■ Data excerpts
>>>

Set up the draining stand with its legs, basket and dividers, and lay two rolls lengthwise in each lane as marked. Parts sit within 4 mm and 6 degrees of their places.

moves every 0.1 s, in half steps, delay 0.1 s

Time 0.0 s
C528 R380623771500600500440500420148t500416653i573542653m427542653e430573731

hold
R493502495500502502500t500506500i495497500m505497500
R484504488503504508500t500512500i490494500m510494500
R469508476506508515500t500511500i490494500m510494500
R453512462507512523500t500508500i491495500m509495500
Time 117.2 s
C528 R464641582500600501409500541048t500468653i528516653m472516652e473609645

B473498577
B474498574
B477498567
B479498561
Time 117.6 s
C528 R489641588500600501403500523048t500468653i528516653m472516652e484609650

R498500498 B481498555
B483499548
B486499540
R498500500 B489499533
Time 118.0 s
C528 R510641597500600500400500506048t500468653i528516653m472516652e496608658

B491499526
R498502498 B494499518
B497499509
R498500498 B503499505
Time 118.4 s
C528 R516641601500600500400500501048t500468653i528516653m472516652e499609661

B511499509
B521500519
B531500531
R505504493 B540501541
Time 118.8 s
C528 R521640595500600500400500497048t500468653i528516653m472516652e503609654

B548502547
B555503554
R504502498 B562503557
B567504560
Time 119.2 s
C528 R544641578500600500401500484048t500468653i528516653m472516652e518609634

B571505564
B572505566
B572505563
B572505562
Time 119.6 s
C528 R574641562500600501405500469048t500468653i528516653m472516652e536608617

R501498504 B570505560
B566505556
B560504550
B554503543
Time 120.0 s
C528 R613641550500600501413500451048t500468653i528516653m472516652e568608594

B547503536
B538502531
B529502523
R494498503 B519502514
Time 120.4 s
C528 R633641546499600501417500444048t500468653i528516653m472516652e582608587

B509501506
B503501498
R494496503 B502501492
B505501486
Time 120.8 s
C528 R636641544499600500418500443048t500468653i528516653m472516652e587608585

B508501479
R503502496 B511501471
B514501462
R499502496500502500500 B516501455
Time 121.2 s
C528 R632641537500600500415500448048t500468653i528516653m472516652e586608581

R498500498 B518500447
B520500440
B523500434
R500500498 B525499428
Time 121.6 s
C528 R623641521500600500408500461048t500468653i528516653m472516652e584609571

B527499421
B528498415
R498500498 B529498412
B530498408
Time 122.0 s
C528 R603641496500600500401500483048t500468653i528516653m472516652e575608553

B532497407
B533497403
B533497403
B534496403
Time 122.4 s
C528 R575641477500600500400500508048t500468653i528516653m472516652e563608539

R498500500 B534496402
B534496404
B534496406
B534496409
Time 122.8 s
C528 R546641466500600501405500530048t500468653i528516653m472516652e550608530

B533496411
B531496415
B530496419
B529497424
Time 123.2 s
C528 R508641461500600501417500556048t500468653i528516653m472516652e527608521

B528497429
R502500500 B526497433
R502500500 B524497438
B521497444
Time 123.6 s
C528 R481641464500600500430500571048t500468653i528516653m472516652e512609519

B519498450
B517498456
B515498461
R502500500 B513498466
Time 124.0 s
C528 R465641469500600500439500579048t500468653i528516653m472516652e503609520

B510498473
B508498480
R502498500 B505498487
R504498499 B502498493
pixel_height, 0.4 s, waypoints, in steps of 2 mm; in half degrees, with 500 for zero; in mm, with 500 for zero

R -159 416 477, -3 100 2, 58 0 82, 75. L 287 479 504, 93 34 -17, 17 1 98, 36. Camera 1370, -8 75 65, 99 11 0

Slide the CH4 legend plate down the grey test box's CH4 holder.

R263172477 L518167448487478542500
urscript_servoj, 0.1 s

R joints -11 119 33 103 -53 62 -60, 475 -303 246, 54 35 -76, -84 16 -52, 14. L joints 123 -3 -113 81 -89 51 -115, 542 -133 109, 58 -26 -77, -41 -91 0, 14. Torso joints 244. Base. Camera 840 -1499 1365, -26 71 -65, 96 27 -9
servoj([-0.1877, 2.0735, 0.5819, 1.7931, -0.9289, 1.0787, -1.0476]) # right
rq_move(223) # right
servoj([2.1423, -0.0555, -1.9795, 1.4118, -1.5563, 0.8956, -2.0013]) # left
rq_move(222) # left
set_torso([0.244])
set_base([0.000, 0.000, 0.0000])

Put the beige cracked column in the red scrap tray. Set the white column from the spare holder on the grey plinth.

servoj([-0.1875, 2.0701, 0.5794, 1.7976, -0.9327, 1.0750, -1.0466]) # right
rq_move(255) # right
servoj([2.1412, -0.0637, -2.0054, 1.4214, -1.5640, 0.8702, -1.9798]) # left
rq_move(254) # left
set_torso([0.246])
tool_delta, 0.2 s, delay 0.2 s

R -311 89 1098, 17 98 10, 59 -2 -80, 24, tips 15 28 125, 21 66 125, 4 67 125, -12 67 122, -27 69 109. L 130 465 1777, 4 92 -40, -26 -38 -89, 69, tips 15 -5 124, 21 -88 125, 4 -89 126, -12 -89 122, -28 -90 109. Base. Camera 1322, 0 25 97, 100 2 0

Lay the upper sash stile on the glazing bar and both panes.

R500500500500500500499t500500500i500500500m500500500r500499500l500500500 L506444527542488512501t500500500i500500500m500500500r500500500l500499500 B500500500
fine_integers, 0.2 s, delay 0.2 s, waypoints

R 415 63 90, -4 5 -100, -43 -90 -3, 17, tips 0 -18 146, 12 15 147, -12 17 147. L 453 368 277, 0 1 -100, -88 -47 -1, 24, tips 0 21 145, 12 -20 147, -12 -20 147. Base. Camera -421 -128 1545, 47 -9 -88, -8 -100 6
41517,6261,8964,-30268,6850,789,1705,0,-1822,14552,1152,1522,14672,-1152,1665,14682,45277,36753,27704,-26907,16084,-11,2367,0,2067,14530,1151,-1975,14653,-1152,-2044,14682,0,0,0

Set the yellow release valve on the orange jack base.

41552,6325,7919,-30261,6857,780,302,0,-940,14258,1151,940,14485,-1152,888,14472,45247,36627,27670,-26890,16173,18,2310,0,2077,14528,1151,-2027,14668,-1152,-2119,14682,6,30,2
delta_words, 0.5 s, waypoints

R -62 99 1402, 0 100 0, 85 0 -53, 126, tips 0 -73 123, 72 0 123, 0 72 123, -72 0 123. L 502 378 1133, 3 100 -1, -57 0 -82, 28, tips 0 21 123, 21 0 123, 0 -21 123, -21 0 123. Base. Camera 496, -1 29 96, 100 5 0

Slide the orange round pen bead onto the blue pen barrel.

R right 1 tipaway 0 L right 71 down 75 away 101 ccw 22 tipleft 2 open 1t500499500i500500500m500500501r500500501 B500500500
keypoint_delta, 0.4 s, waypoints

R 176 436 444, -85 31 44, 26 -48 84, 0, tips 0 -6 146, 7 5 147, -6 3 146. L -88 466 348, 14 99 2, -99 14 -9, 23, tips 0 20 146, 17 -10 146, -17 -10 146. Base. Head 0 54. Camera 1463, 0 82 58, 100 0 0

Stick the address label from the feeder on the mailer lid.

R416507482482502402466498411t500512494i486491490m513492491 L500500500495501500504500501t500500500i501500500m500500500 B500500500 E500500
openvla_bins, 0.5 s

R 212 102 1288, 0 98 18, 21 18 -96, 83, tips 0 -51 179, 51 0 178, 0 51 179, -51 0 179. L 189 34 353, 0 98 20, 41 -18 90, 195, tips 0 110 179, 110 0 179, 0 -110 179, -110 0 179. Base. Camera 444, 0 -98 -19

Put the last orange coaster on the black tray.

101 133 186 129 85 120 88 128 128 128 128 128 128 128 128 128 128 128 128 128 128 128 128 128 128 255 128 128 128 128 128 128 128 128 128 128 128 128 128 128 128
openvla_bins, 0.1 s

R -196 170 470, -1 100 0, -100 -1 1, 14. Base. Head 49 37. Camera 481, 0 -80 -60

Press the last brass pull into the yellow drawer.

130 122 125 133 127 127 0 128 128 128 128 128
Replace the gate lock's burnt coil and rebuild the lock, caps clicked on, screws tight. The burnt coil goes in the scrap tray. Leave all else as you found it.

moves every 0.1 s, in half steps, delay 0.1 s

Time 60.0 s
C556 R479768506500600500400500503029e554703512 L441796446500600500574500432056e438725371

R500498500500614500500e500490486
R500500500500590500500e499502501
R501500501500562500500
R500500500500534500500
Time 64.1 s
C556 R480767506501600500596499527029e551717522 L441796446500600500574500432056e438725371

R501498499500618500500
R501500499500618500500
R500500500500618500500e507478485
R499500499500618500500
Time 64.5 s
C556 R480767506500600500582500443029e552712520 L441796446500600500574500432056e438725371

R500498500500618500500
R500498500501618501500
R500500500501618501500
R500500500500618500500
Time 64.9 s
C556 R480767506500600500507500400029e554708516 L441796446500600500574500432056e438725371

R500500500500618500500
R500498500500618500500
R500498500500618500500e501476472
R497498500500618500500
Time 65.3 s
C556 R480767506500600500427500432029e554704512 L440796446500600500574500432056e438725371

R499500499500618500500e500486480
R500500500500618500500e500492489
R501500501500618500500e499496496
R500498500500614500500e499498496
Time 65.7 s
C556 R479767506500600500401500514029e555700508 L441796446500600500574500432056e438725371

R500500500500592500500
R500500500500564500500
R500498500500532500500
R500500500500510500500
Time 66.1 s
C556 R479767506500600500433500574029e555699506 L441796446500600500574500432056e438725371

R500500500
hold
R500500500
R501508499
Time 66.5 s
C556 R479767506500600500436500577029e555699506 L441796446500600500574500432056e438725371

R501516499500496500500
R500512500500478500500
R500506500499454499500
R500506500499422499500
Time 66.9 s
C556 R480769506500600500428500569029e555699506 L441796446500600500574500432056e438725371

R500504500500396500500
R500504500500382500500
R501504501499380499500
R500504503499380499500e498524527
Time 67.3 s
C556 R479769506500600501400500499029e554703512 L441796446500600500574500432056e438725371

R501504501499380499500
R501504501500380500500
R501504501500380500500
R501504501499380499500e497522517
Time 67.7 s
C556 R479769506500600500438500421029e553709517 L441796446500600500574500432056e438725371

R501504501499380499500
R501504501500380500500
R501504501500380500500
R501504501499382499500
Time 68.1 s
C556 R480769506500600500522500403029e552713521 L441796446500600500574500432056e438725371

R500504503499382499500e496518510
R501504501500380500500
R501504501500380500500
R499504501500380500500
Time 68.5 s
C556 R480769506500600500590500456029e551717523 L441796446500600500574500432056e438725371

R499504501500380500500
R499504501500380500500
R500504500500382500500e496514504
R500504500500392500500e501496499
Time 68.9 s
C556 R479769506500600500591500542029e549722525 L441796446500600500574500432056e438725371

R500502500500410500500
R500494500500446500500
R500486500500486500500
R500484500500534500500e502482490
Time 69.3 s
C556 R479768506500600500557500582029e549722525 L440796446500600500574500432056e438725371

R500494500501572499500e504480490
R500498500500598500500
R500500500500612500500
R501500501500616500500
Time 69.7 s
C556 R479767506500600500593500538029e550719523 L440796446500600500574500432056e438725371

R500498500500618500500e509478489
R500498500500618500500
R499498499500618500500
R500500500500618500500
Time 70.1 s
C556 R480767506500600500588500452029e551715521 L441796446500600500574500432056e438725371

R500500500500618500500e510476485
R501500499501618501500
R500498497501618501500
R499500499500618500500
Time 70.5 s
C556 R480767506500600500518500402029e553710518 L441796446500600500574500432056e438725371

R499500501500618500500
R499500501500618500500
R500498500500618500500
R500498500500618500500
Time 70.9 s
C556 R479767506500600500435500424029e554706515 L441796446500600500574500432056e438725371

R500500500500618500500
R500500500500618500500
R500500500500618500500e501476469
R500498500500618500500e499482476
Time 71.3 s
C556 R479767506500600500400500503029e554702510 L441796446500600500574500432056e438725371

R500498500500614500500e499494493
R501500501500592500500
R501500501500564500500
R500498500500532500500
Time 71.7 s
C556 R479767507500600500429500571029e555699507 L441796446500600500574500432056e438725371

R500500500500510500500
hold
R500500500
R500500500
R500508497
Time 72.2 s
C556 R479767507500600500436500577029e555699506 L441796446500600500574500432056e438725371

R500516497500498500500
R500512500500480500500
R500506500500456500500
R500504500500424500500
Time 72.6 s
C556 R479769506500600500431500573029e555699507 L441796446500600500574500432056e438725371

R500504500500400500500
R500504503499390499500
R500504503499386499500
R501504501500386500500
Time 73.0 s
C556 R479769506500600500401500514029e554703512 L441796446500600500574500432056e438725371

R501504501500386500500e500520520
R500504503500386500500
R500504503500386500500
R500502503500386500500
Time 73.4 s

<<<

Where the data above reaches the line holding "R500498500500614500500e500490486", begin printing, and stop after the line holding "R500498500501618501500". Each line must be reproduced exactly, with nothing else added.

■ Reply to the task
R500498500500614500500e500490486
R500500500500590500500e499502501
R501500501500562500500
R500500500500534500500
Time 64.1 s
C556 R480767506501600500596499527029e551717522 L441796446500600500574500432056e438725371

R501498499500618500500
R501500499500618500500
R500500500500618500500e507478485
R499500499500618500500
Time 64.5 s
C556 R480767506500600500582500443029e552712520 L441796446500600500574500432056e438725371

R500498500500618500500
R500498500501618501500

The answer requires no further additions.